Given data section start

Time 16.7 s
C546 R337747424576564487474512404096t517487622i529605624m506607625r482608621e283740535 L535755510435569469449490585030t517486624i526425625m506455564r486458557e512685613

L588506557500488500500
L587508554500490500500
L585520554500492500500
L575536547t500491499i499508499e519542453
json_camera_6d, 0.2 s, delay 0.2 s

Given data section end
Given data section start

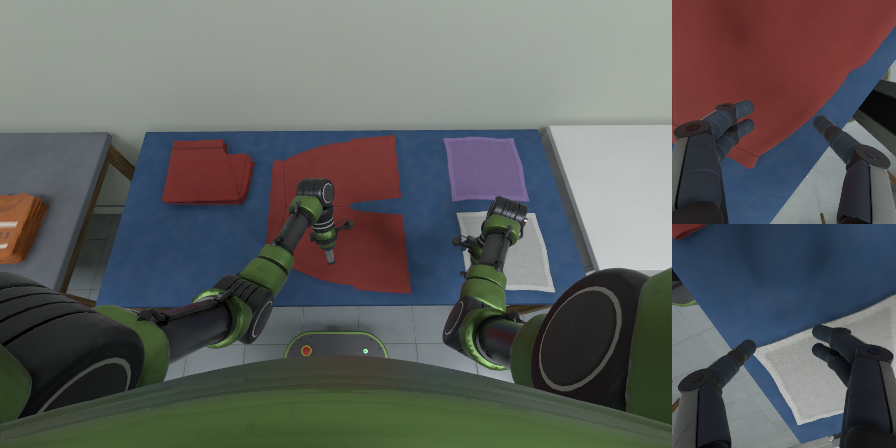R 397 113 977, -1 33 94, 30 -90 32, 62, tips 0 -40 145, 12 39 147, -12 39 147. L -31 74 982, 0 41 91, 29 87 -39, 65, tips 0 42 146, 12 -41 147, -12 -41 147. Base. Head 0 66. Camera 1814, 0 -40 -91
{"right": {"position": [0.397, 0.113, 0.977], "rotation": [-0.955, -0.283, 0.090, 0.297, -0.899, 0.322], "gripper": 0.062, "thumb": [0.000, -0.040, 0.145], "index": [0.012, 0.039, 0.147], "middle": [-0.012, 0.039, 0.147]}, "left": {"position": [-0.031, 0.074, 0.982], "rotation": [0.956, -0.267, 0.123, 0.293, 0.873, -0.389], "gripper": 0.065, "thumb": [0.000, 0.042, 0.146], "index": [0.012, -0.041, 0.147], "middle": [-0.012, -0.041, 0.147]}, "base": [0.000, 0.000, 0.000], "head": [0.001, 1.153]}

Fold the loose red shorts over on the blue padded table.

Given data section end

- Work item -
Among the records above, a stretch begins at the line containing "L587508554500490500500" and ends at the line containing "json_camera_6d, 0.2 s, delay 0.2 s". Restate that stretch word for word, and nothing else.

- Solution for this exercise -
L587508554500490500500
L585520554500492500500
L575536547t500491499i499508499e519542453
json_camera_6d, 0.2 s, delay 0.2 s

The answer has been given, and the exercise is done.